A Diretiva 98/71/CE, de 13 de outubro de 1998, aproximou as disposições nacionais em matéria de proteção jurídica dos desenhos e modelos. Uma proposta de reformulação de diretiva foi submetida a votação no Parlamento Europeu em 14 de março de 2024. Visa assegurar que o sistema de proteção de desenhos e modelos seja adaptado à era digital (em especial ao aparecimento de impressoras 3D) e se torne significativamente mais acessível e eficaz para os criadores independentes, as pequenas e médias empresas e as indústrias em que os desenhos ou modelos desempenham um papel importante, reduzindo os custos, simplificando os procedimentos – tornando-os mais rápidos e mais previsíveis – e aumentando a segurança jurídica. O Regulamento (CE) n.º 6/2002 do Conselho, de 12 de dezembro de 2001 (na sua versão alterada), instituiu um sistema comunitário para a proteção dos desenhos e modelos. Em 14 de março de 2024, o Parlamento Europeu adotou uma resolução legislativa sobre a proposta de regulamento que altera o Regulamento (CE) n.º 6/2002 do Conselho e revoga o Regulamento (CE) n.º 2246/2002 da Comissão, com o mesmo objetivo de assegurar que o sistema de proteção de desenhos ou modelos é adequado à era digital e de melhorar a acessibilidade, a eficácia e a comportabilidade financeira dos sistemas de proteção de desenhos ou modelos, simplificando os procedimentos e otimizando o nível e a estrutura das taxas a pagar.
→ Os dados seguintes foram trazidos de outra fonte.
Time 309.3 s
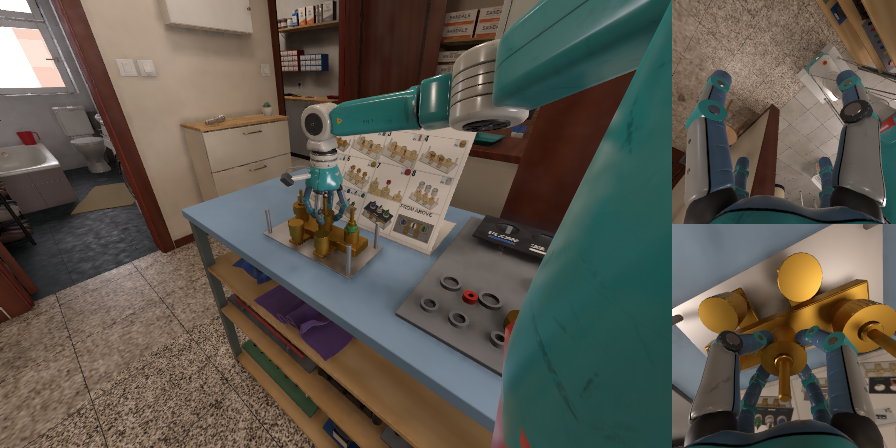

A Decisão 2006/954/CE do Conselho e o Regulamento (CE) n.º 1891/2006 do Conselho, ambos de 18 de dezembro de 2006, ligaram o sistema de registo de desenhos ou modelos da UE ao sistema internacional de registo dos desenhos ou modelos industriais da OMPI.
2. Direitos de autor e direitos conexos
Os direitos de autor garantem que os autores, compositores, artistas, realizadores e outros intervenientes recebam pagamentos e proteção no que respeita às suas obras. As tecnologias digitais alteraram profundamente o modo como os conteúdos criativos são produzidos, distribuídos e colocados à disposição dos utilizadores. A legislação da UE em matéria de direitos de autor é um conjunto de treze diretivas e dois regulamentos que harmonizam os direitos essenciais dos autores, dos artistas, dos produtores e dos organismos de radiodifusão. Através do estabelecimento de algumas normas da UE, as discrepâncias nacionais são reduzidas, o nível de proteção necessário para fomentar a criatividade e o investimento na criatividade é garantido, a diversidade cultural é promovida e o acesso dos consumidores e das empresas aos conteúdos e serviços digitais em todo o mercado único é facilitado.
a. Direitos de autor
A Diretiva 2001/29/CE, de 22 de maio de 2001, relativa à harmonização de certos aspetos dos direitos de autor e dos direitos conexos na sociedade da informação, adaptou a legislação em matéria de direitos de autor e direitos conexos aos desenvolvimentos tecnológicos, mas não acompanha o ritmo extremamente rápido da evolução registada no mundo digital, como a distribuição de programas de televisão e de rádio e o acesso aos mesmos, com 49 % dos utilizadores da Internet na UE a acederem a música, conteúdos audiovisuais e jogos em linha (estimativas do Eurostat). Por conseguinte, é necessária legislação harmonizada em matéria de direitos de autor em toda a UE para os consumidores, os criadores e as empresas.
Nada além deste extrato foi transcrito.